Dans la matinée du 30 mai, Galois qui est venu seul, est grièvement blessé par balle et laissé à terre pour mort. Il sera conduit par un paysan qui passait avec sa charrette à l'hôpital Cochin, où il décédera de péritonite le 31 mai 1832 à 10 heures du matin, dans les bras de son jeune frère Alfred. Il avait 21 ans.
Le samedi 2 juin, à 11h30 du matin, deux à trois mille républicains et une nuée d’agents de police, partis de l’hôpital Cochin, accompagnèrent Evariste à sa dernière demeure.
Evariste Galois sera enterré dans la fosse commune du cimetière de Montparnasse.
La nuit précédent son duel, Galois qui sait sa mort proche, écrit une lettre-testament adressée à son ami Auguste Chevalier, dans laquelle il le charge de faire connaître aux mathématiciens de l'époque - que l’on appelait des arithméticiens - ses différentes découvertes.

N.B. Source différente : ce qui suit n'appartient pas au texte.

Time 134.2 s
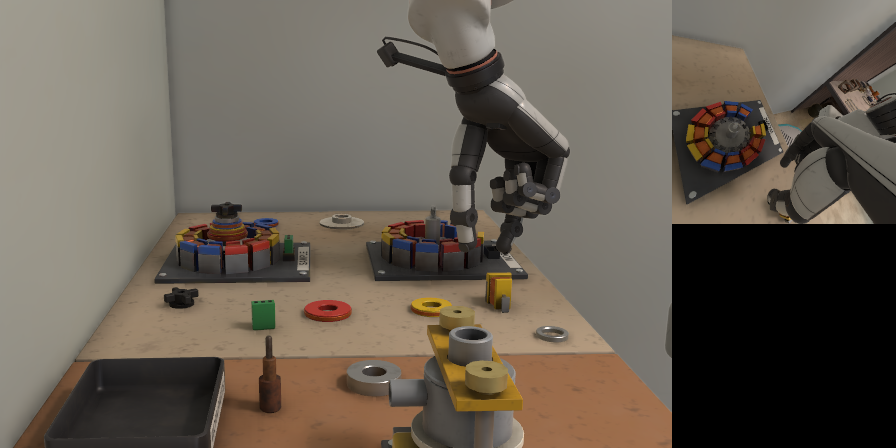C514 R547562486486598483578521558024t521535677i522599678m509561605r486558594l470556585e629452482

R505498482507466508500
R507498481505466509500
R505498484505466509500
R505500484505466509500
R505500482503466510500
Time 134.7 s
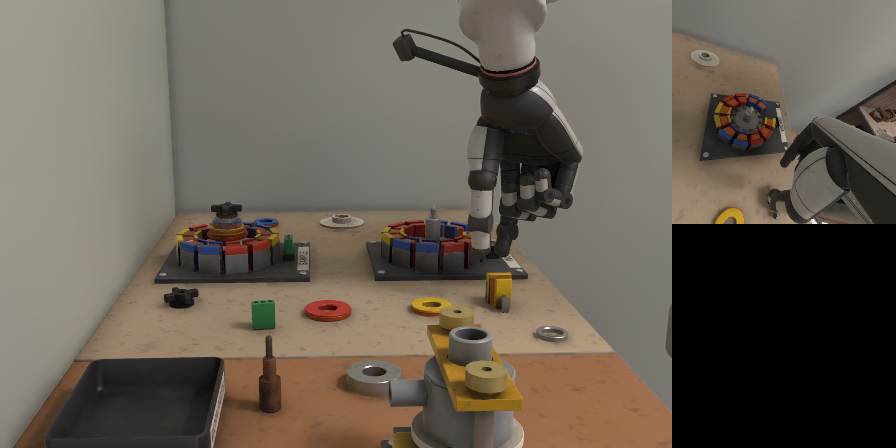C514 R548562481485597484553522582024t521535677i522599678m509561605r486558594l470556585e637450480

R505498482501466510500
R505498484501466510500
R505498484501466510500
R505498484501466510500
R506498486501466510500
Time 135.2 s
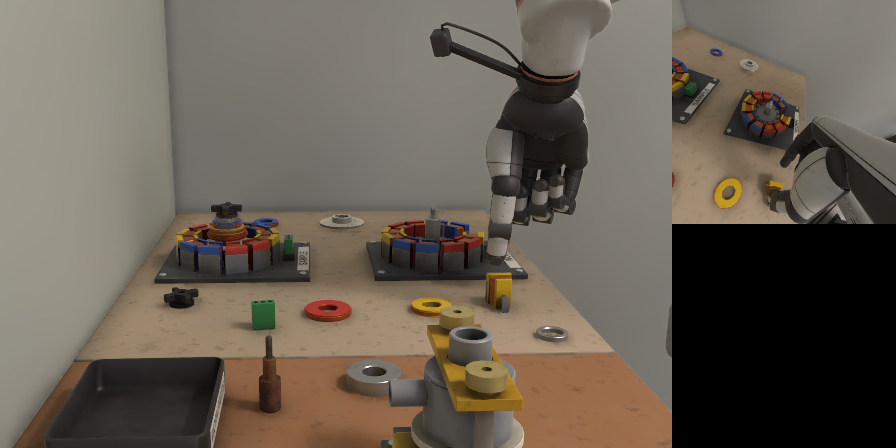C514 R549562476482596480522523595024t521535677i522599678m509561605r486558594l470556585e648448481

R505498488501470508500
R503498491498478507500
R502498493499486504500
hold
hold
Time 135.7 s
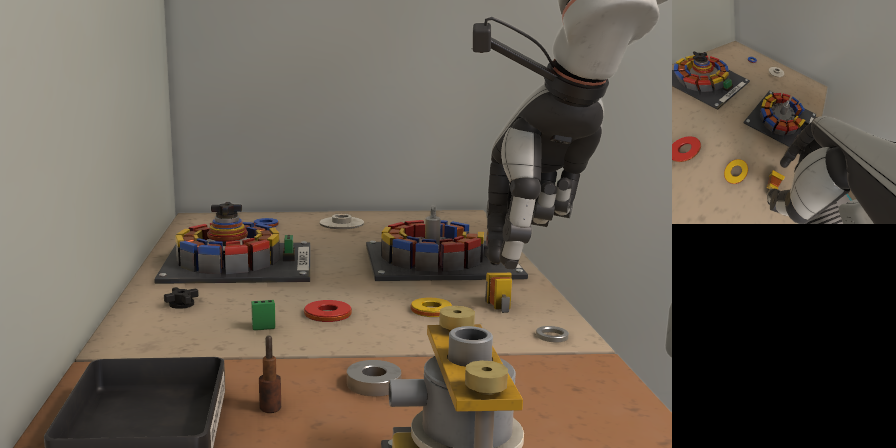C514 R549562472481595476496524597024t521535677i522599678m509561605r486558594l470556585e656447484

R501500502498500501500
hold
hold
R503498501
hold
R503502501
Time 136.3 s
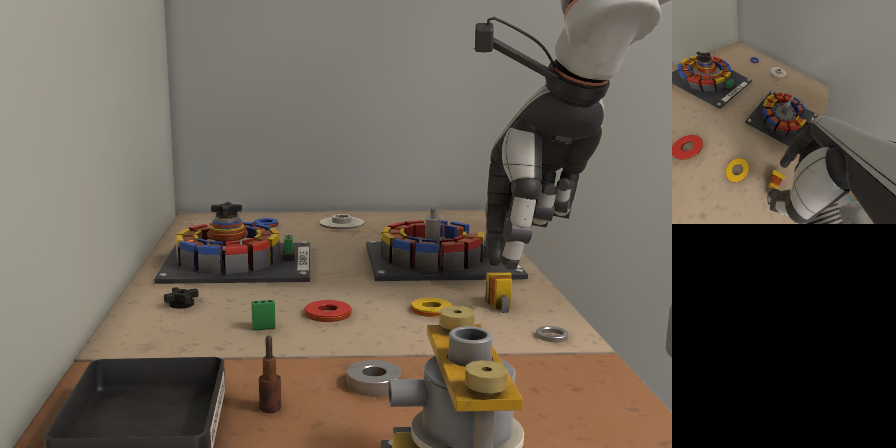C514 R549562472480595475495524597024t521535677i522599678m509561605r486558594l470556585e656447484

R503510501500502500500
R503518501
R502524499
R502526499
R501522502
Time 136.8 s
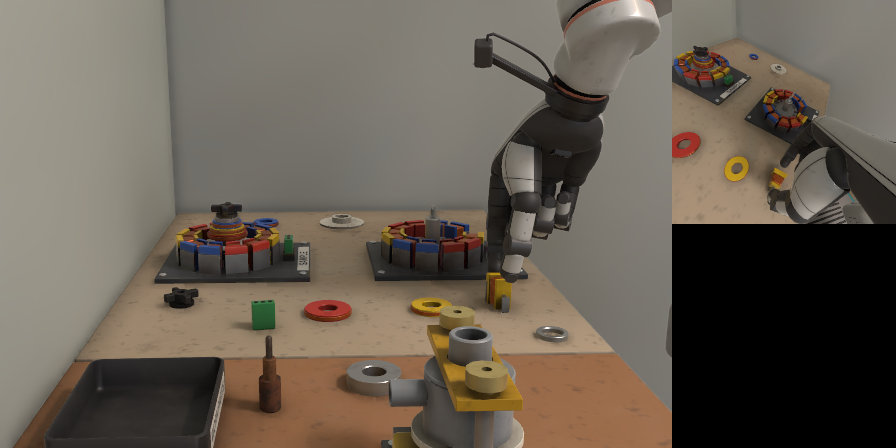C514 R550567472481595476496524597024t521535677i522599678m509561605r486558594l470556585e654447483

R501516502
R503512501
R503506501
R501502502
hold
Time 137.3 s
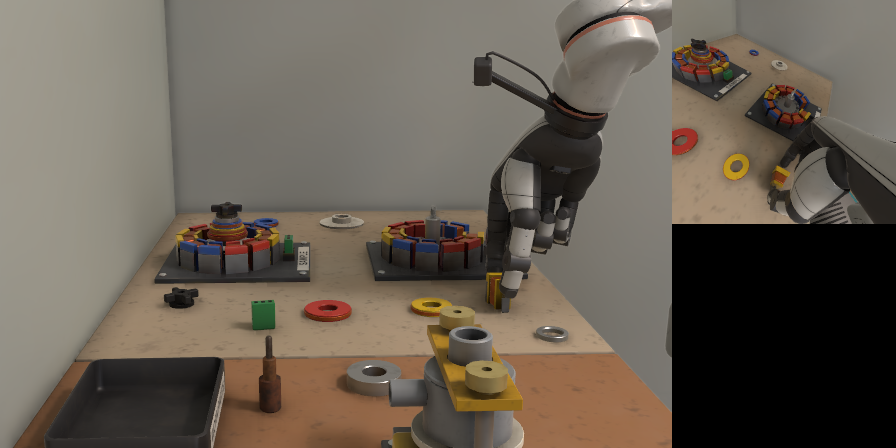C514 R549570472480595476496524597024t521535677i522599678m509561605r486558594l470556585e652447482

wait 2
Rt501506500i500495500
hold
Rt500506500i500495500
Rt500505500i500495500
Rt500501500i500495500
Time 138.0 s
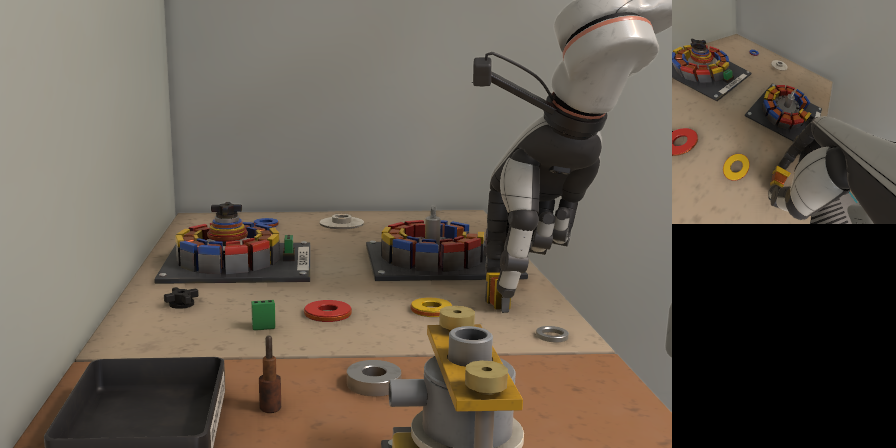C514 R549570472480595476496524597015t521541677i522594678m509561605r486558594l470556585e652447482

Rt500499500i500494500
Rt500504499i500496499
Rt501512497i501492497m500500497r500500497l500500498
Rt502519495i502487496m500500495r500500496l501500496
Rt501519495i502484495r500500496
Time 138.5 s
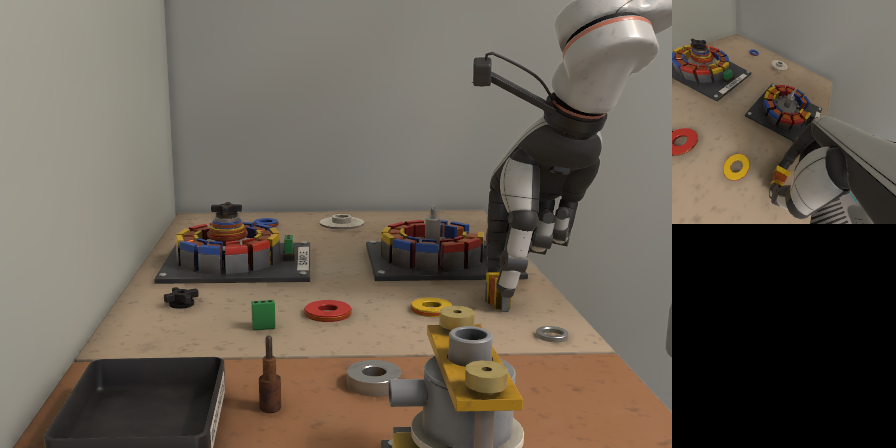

Par la suite, le frère de Galois et son ami Chevalier copient les documents d’Évariste et les enverront à Gauss, Jacobi et bien d'autres. Ces documents arriveront en septembre 1843 dans les mains du mathématicien Liouville qui en informa l'Académie des Sciences. Ce n’est qu’en 1846, que J. Liouville publiera ces documents.
Note :
(1) Epitaphe latine composée pour sa mort prochaine et la veille de son duel, par Evariste Galois lui-même. Elle peut être traduite par :
« Brillant éclat, d’une fougueuse tempête, enveloppé dans les ténèbres éternelles ».
Comment mieux définir la vie et l’homme que fut Evariste Galois.
Pour les Quasariens "matheurs", l'année 2012 sera l'année anniversaire du centenairede la mort du mathématicien Henri Pointcarré. Une petite piqure de rappel sur la théorie du Chaos est disponible sur le site de Quasar 95.
Bonne fin d'année à toutes et tous.
_________________ Il est un âge où l'on enseigne ce que l'on sait. Vient ensuite un autre où l'on enseigne ce que l'on ne sait pas : cela s'appelle chercher (Roland Barthes).